Brain cortex development is a highly orchestrated sequence of events that requires precise signaling inputs. Shh signaling is vital for the formation and maturation of cortical layers, as it regulates the timing of progenitor cell differentiation and promotes their proliferation (Cai et al., 2023; Saade et al., 2017). These processes affect the thickness and cell composition of each cortical layer (Belmonte-Mateos and Pujades, 2021; Nowakowski et al., 2017). The Notch signaling pathway is pivotal in maintaining NPC populations and regulating their differentiation into specialized neurons and glia (Gaiano and Fishell, 2002), thereby influencing the overall size and complexity of the cortical region within the organoid. Additionally, the timing of Wnt activation is particularly crucial for establishing neural identity and suppressing unwanted cell fates (Rosso and Inestrosa, 2013), ensuring that cortical brain organoids develop with the appropriate cellular composition and organization. Supporting the role of DNp73 in regulating neural cell fate, we observed significant overexpression of some key genes involved in these pathways in DNp73KO-mBOs at day 7 (Figure 6A). This was evidenced by the upregulation of key genes involved in the activation and transduction of these pathways (Notch1, Shh, and Wnt5a), as well as their target genes (Emx2, Ascl-1, and Neurog1) (Figures 6A, B). Additionally, the induction of the neural lineage requires dual SMAD inhibition (Chambers et al., 2009). In accordance, DNp73KO-mBOs also exhibited downregulation of Bmp-4 and Nodal, which promote the activation of Smad1/5/8 and Smad2/3 signaling, respectively, suggesting that the absence of DNp73KO leads to dual-SMAD inhibition.
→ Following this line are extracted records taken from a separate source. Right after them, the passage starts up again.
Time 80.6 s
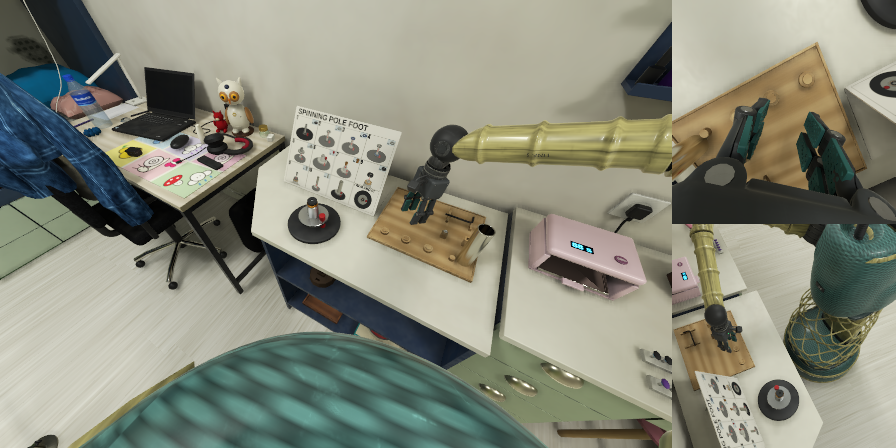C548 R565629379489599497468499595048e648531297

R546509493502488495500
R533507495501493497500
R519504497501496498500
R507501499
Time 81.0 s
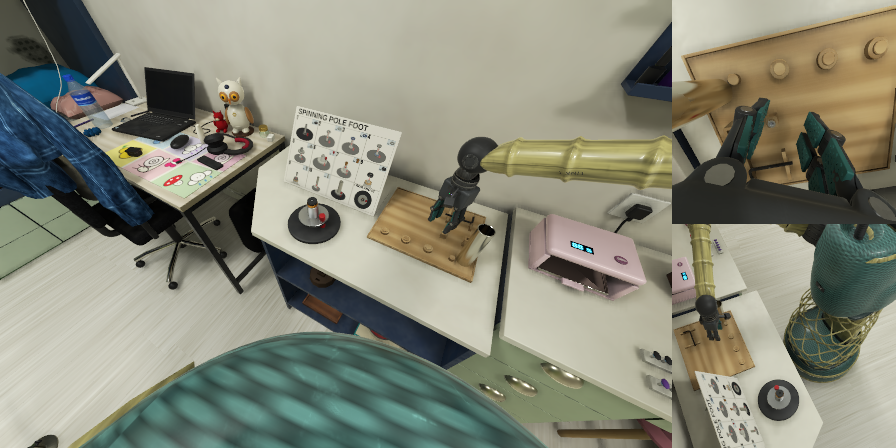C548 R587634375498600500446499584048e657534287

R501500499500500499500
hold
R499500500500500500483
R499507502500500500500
Gene expression dynamics in DNp73KO-mBOs from day 3 to day 14, as indicted by our transcriptomic data and validated by qRT-PCR analysis, reflected the activation of the Shh, Wnt, and Notch signaling pathways (Figures 6B, C). Regarding the Activin/Nodal signaling, it is known that this cascade regulates Nodal and Lefty1 gene expression and, that while Lefty1 blocks Nodal signaling (Chen and Shen, 2004), Lefty1 expression pattern follows essentially that of Nodal in early stages of development (Besser, 2004; Zhang et al., 2019). Thus, in agreement with a repression of this signaling cascade, we detected a significant reduction of Lefty1 expression in DNp73KO-mBOs from days 7–14 (Figures 6B, C). This repression of Nodal signaling could account for the switch towards a predominant neuroectodermal fate observed in the absence of DNp73 at early stages (Figure 5C), as previously reported in ESCs (Vallier et al., 2004; Wang et al., 2017), pointing to DNp73 as a node regulator of neuronal fate. Altogether, these characteristic molecular signatures highlight the importance of p73, particularly DNp73, for a precise and timely regulation of the onset of neural cell fate commitment and shed new light on the specific role of each p73 isoform, and how they tightly coordinate the maintenance of a pool of proliferating neural progenitors with the timely generation of neurons, and their maturation.